Dermatology

Lumps, Bumps, and Allergies

Did you know that the skin is the largest organ in the body? Skin is the barrier that protects us–and our pets–from the outside world and helps regulate all happenings in the body. No surprise then that skin issues are one of the most common reasons why people bring their pets in to see the veterinarian.

Itchy Skin

Most common causes:

  • Ectoparasites: fleas, less commonly mites
  • Allergies
    • Contact
    • Environmental
    • Food
    • Atopic Dermatitis

Every case is different and will receive specialized care, the following is an outline to help you understand how our doctors approach the problem of “itchy skin”.

Omega fatty acid supplements

These have been shown to decrease dry, itchy skin and promote a lustrous shiny coat, and are available over the counter in our pharmacy.

Medicated shampoos/baths

There are numerous fantastic prescription-strength shampoos, conditioners, lotions and ointments available at our pharmacy. We work closely with our grooming department to provide professional medicated baths when prescribed by the doctor.

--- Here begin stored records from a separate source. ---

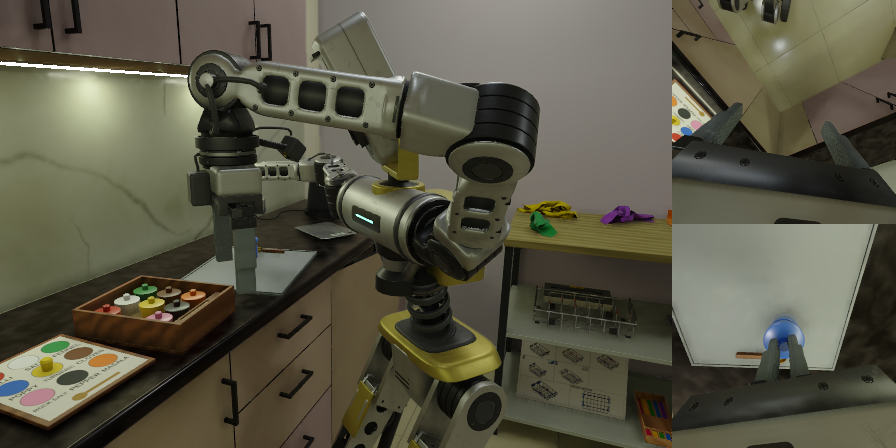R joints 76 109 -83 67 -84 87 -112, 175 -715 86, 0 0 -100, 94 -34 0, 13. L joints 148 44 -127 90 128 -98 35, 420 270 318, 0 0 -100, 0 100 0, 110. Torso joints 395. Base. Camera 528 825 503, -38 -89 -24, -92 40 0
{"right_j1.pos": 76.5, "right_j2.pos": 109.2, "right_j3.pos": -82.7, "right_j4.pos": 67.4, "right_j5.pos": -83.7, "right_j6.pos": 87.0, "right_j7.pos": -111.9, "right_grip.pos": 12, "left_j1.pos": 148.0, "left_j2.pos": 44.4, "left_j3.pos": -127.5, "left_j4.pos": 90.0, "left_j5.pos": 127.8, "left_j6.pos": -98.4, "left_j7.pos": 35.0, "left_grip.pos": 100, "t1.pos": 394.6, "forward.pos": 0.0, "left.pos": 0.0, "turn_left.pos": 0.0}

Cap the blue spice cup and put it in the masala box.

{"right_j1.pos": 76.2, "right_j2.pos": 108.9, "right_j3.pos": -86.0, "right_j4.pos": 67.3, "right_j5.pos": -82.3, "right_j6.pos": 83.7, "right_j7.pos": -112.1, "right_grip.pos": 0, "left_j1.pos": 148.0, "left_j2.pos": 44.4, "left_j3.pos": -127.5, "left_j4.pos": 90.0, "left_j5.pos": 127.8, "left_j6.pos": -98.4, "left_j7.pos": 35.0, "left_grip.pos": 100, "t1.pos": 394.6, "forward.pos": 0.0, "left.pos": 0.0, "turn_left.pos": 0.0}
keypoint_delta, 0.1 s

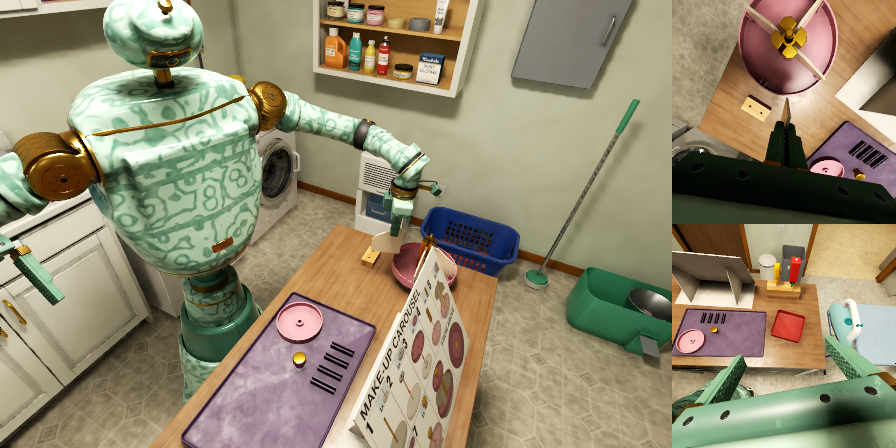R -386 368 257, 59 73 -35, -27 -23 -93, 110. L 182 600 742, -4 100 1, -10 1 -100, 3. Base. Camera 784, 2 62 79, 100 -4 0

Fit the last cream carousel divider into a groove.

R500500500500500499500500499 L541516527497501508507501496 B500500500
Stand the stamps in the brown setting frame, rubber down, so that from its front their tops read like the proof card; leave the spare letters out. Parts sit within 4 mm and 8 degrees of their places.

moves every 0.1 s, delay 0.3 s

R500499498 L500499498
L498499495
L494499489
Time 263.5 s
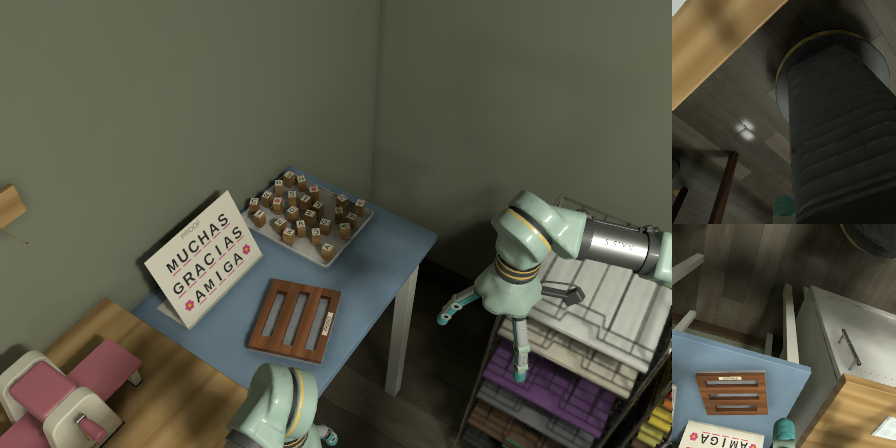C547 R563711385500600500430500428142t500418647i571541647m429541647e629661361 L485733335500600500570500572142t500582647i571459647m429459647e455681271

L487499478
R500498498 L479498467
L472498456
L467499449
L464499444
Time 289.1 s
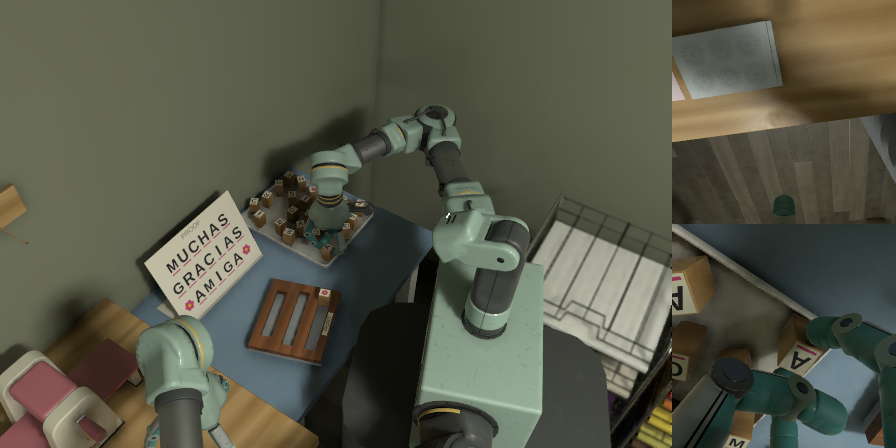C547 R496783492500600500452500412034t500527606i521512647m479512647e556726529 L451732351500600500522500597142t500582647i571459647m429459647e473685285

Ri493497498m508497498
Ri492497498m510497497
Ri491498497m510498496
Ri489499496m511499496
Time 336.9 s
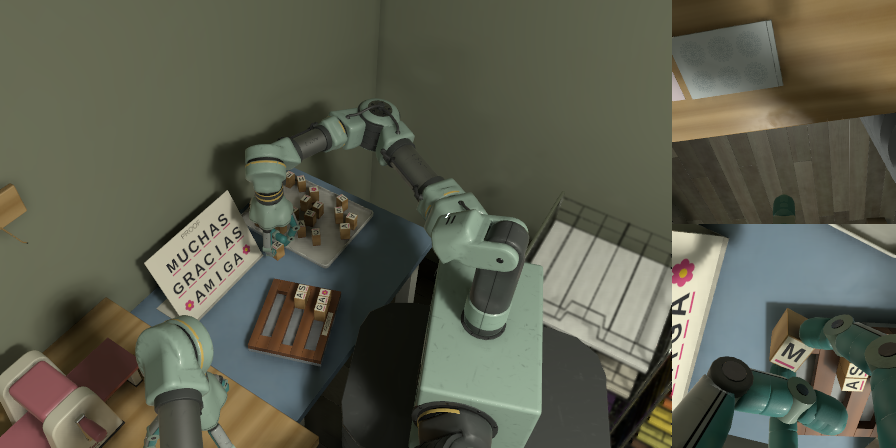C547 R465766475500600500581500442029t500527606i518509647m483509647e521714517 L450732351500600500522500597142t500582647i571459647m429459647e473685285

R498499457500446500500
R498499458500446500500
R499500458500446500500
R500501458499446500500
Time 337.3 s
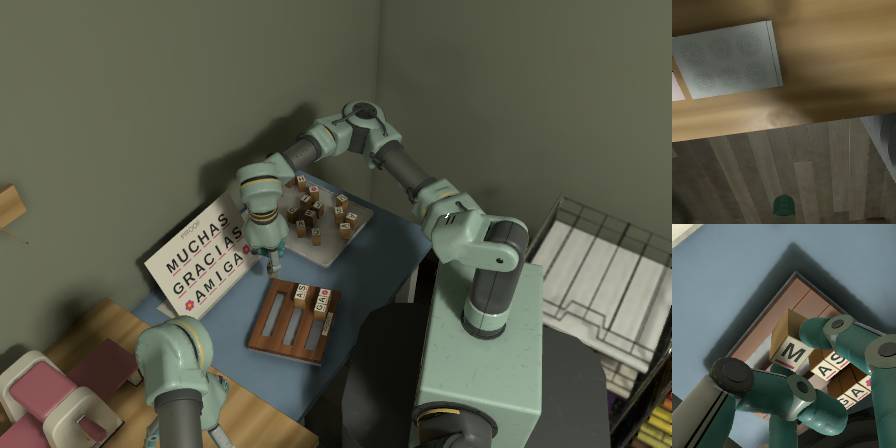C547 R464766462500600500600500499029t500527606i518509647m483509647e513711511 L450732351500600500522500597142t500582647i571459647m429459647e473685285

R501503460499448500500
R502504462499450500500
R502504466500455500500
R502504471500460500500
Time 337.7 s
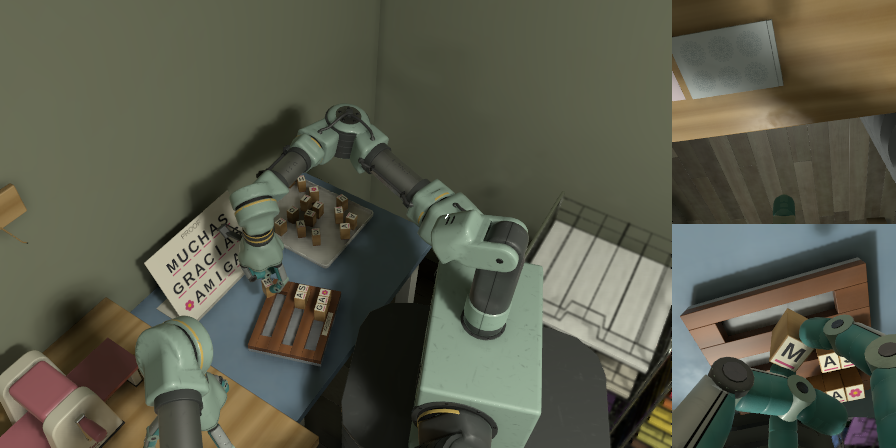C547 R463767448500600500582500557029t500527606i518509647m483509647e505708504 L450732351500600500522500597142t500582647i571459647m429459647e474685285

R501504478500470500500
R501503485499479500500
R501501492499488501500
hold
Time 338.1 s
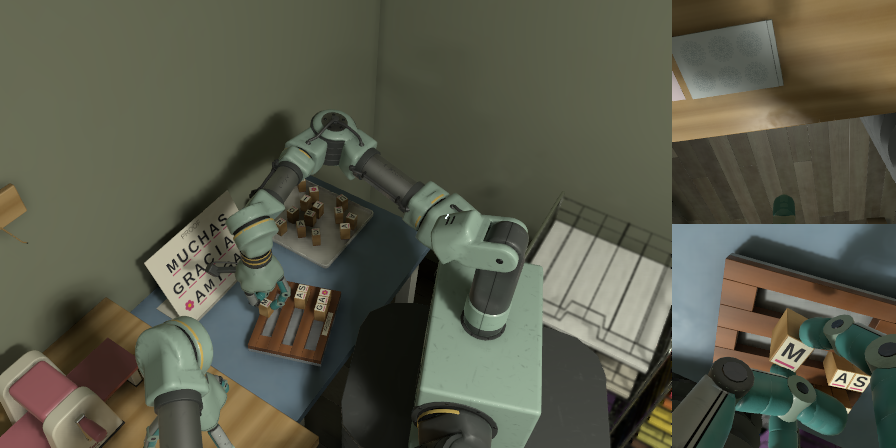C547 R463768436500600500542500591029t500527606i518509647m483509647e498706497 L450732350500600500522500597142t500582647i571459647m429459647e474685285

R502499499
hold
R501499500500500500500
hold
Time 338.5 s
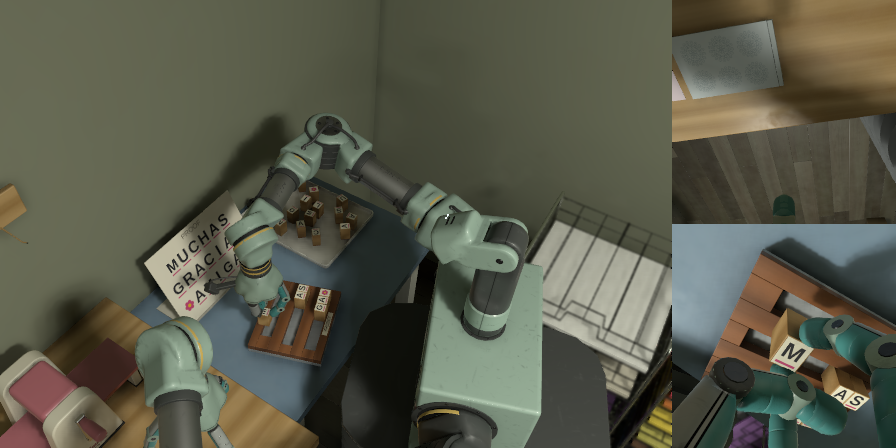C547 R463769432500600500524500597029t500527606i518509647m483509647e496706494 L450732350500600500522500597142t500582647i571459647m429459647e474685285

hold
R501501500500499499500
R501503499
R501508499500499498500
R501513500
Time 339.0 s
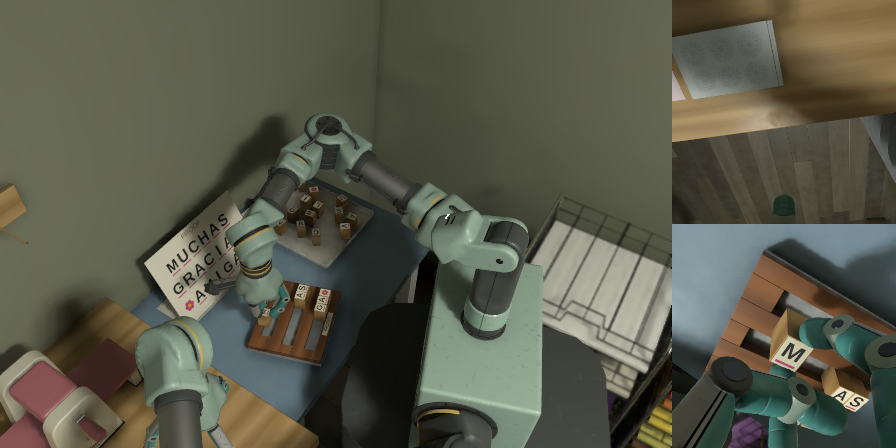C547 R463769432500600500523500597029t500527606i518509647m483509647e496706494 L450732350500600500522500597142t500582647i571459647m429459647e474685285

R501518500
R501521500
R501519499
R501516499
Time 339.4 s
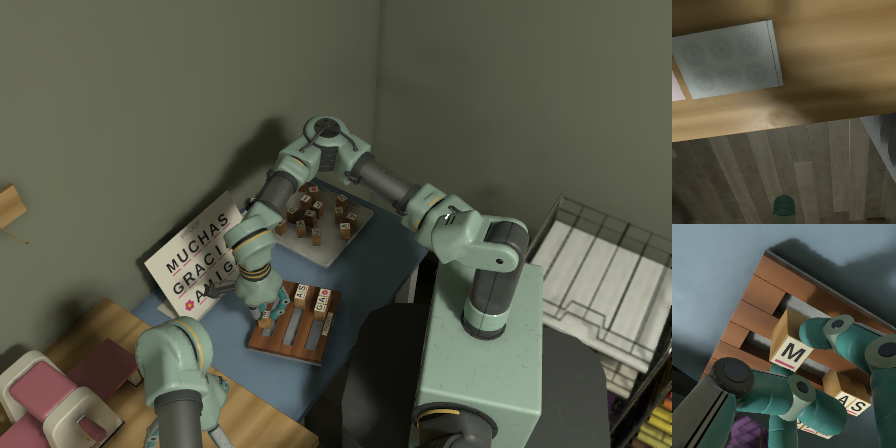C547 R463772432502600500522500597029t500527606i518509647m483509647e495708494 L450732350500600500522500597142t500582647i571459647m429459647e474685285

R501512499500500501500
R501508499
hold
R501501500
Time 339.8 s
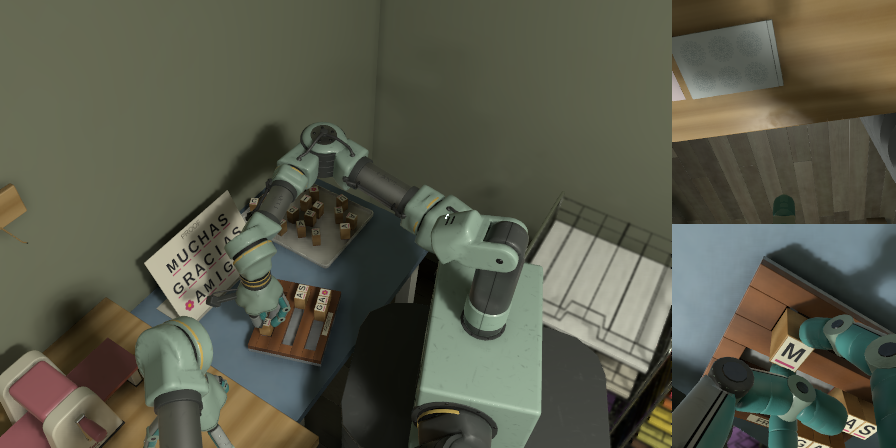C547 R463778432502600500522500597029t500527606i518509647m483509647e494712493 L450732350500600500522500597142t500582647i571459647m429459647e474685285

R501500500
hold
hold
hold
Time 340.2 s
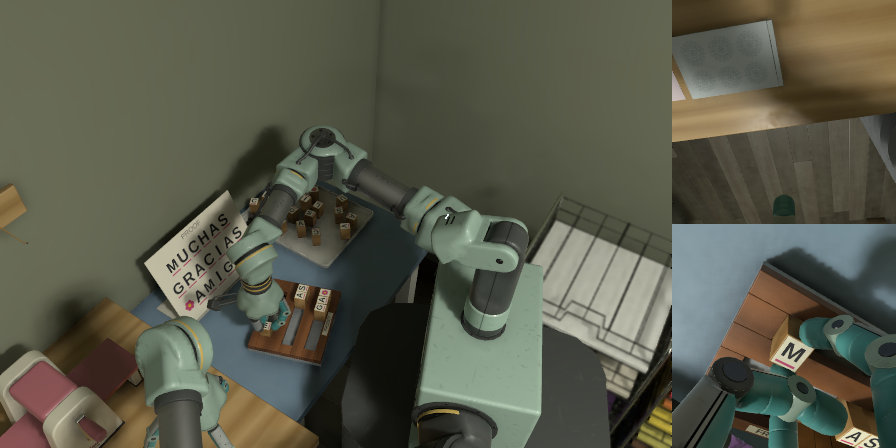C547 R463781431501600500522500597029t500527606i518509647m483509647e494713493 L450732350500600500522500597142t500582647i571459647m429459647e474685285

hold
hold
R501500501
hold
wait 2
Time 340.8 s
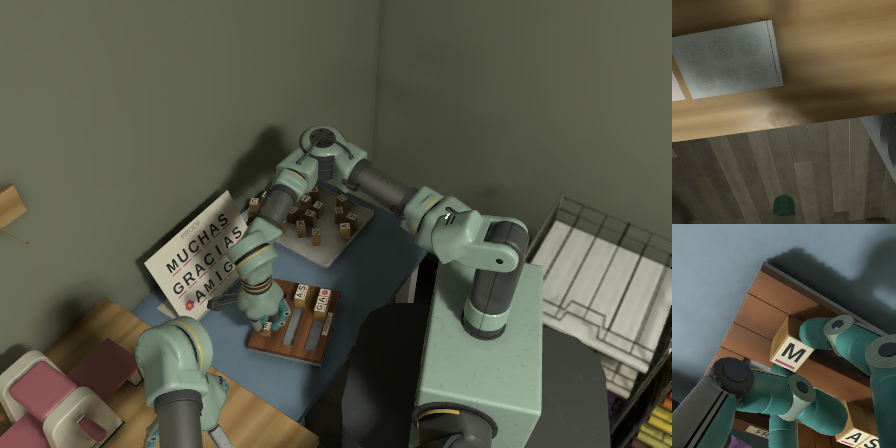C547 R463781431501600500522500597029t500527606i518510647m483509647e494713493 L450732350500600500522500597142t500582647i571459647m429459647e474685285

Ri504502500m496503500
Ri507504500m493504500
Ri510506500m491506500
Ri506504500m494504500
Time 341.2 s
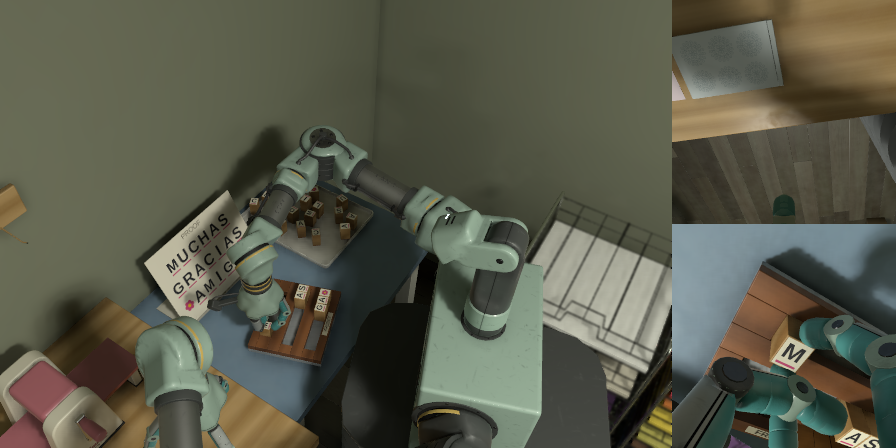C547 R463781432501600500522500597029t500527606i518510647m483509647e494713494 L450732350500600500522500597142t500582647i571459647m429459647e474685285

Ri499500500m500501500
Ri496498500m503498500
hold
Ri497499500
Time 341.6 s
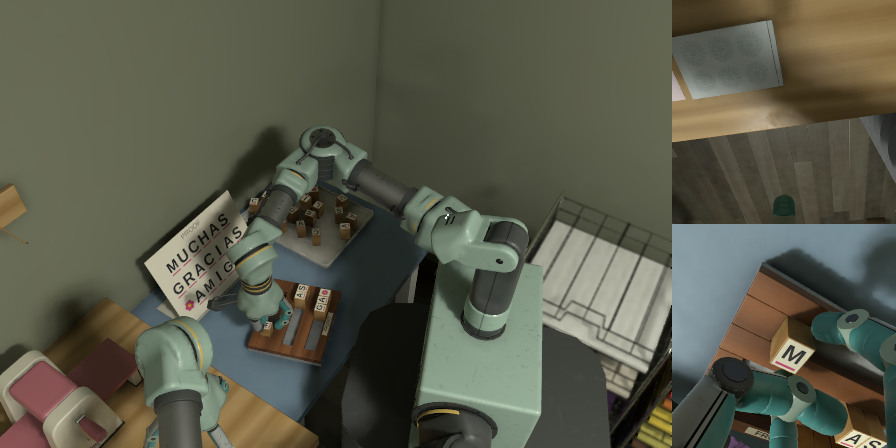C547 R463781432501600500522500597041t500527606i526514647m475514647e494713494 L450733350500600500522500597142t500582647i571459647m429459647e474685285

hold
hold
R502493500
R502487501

Short-term steroid and/or antihistamine therapy

Not intended for long-term use, these oral medications can help us provide relief for problems such as hot spots and paw licking, but if the problem returns after a short course, we have to look deeper for an underlying cause.

Novel protein diets

Food allergies are some of the most common we encounter. Our veterinarians can help you determine if your pet has food sensitivities and the best diet for your pet based on those findings.

Autoimmune Disorders

There are various types of autoimmune diseases and they can cause a variety of symptoms. These conditions are less common and might require skin biopsies to diagnose.

Lumps and Bumps

Finding a new lump on your pet can be very scary, but these are quite common in pets, especially as they age. Normally, the nature of the lump or bump can be determined by performing a fine needle aspirate (FNA), where a sample of cells is collected from the mass. These cells are then sent to the laboratory for analysis.

Many masses are benign and have no chance of spreading to other areas of the body; these include lipomas, cysts, warts and skin tags. They are easily removed, many times requiring only light sedation and local anesthetic.

Malignant or aggressive cancerous masses may require larger skin incisions to prevent recurrence. After removal, we recommend submitting the mass to the pathologist to confirm that all the cancer was removed. The pathologist will also give the tumor a grade, which will help us determine the likelihood of reoccurrence or spread to other parts of the body.